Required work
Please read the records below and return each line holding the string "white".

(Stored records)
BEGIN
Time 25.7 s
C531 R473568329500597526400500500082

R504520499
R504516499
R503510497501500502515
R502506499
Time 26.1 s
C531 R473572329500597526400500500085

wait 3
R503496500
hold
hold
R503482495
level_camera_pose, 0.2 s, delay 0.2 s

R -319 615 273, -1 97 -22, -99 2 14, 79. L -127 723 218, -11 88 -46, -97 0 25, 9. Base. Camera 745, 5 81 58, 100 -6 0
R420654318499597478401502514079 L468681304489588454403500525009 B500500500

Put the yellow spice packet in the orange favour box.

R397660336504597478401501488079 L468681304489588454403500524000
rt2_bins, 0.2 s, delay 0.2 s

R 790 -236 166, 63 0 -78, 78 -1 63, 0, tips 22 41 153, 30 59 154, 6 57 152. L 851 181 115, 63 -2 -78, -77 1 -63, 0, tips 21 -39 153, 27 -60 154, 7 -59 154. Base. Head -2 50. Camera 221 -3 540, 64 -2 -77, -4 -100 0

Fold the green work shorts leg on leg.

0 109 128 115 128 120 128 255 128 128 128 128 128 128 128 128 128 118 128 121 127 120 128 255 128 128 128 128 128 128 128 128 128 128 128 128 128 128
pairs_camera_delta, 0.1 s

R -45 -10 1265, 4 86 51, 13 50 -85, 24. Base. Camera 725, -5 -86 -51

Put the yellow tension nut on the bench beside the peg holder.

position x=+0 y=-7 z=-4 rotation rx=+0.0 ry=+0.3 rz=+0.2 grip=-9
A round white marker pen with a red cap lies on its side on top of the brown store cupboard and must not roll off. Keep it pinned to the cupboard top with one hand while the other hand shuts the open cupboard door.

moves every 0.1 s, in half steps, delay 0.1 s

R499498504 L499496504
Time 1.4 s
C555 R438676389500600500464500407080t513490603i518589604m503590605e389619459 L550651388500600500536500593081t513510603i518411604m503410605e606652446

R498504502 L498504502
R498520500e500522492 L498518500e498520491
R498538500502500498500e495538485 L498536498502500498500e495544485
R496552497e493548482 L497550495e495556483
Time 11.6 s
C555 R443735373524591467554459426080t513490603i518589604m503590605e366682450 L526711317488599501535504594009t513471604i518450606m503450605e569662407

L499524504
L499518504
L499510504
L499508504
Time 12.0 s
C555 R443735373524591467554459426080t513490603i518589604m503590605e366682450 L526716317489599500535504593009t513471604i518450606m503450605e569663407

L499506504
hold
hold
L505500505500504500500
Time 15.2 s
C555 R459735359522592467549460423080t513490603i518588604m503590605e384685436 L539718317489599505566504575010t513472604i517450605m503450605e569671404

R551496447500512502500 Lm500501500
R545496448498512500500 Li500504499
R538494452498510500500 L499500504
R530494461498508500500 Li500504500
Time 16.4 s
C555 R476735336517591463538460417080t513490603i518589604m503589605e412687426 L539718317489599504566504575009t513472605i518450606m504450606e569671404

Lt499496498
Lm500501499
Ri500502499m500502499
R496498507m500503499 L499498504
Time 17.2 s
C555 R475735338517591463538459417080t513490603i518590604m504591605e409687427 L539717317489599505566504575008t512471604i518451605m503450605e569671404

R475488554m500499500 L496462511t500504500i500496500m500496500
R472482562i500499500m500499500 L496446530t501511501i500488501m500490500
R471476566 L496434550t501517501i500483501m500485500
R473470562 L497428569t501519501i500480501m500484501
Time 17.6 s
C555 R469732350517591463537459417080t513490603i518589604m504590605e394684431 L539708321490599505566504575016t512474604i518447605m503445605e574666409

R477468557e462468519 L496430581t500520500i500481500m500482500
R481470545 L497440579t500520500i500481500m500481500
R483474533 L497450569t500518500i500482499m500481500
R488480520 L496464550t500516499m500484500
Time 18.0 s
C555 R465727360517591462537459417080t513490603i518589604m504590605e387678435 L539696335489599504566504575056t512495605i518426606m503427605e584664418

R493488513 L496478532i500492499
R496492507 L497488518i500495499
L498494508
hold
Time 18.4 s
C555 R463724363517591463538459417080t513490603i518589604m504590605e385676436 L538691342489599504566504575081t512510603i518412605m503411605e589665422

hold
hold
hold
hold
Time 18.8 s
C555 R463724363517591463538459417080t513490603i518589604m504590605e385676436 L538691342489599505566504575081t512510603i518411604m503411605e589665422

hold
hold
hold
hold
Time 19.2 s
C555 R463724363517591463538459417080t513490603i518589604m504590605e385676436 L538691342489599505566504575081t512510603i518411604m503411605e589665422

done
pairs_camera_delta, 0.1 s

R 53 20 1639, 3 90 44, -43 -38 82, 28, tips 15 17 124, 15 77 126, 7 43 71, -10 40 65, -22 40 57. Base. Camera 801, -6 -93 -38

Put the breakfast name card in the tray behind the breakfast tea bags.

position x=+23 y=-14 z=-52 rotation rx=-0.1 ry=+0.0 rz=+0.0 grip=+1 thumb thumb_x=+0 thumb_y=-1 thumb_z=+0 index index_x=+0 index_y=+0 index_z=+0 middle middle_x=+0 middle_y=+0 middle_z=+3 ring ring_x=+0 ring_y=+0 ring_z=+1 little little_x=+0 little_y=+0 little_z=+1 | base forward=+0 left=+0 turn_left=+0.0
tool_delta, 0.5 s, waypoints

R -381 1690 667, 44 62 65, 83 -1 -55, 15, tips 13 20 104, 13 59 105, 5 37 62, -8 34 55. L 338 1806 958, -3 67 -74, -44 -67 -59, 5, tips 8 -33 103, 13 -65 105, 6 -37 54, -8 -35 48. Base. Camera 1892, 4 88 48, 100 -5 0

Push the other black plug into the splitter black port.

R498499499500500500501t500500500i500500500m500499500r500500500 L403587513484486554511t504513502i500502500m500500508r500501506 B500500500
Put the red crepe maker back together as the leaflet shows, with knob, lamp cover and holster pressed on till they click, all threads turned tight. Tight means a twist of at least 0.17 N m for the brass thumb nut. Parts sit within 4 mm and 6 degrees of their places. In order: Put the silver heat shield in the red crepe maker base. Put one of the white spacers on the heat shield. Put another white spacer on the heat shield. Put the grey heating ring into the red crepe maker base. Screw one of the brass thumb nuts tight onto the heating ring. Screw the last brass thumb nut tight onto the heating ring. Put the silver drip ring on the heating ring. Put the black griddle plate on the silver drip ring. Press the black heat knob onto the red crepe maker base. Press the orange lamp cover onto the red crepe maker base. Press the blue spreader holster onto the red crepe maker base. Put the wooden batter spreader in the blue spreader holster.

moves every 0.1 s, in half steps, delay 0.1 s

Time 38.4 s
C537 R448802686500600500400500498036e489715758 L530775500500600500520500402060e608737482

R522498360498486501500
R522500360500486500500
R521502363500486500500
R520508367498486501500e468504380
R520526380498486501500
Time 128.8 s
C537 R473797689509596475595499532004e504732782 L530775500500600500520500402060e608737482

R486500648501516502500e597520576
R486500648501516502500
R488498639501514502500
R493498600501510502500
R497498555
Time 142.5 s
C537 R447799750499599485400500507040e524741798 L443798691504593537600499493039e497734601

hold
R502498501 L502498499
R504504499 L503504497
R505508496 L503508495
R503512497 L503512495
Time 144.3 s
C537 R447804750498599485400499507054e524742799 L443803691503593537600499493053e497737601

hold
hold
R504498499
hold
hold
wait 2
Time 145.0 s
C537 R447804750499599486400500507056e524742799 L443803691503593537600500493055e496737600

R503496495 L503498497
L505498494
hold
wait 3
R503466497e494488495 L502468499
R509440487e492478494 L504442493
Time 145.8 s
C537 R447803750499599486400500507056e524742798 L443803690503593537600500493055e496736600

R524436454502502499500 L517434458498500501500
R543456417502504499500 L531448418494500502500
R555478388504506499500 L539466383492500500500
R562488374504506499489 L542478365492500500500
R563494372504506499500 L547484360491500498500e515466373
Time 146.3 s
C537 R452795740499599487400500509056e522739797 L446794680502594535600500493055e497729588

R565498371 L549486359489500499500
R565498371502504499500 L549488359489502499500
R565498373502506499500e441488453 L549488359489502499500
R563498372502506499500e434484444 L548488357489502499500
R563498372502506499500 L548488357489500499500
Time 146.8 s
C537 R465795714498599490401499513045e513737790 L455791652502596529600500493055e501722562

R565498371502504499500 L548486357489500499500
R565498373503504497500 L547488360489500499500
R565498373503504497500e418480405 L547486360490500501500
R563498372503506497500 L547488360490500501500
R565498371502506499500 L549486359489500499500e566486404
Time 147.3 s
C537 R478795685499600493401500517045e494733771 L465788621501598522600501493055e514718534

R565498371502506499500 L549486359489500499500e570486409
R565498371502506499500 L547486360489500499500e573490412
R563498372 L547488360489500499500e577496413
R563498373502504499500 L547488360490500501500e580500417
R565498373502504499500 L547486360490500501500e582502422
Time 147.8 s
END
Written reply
A round white marker pen with a red cap lies on its side on top of the brown store cupboard and must not roll off. Keep it pinned to the cupboard top with one hand while the other hand shuts the open cupboard door.
Put the red crepe maker back together as the leaflet shows, with knob, lamp cover and holster pressed on till they click, all threads turned tight. Tight means a twist of at least 0.17 N m for the brass thumb nut. Parts sit within 4 mm and 6 degrees of their places. In order: Put the silver heat shield in the red crepe maker base. Put one of the white spacers on the heat shield. Put another white spacer on the heat shield. Put the grey heating ring into the red crepe maker base. Screw one of the brass thumb nuts tight onto the heating ring. Screw the last brass thumb nut tight onto the heating ring. Put the silver drip ring on the heating ring. Put the black griddle plate on the silver drip ring. Press the black heat knob onto the red crepe maker base. Press the orange lamp cover onto the red crepe maker base. Press the blue spreader holster onto the red crepe maker base. Put the wooden batter spreader in the blue spreader holster.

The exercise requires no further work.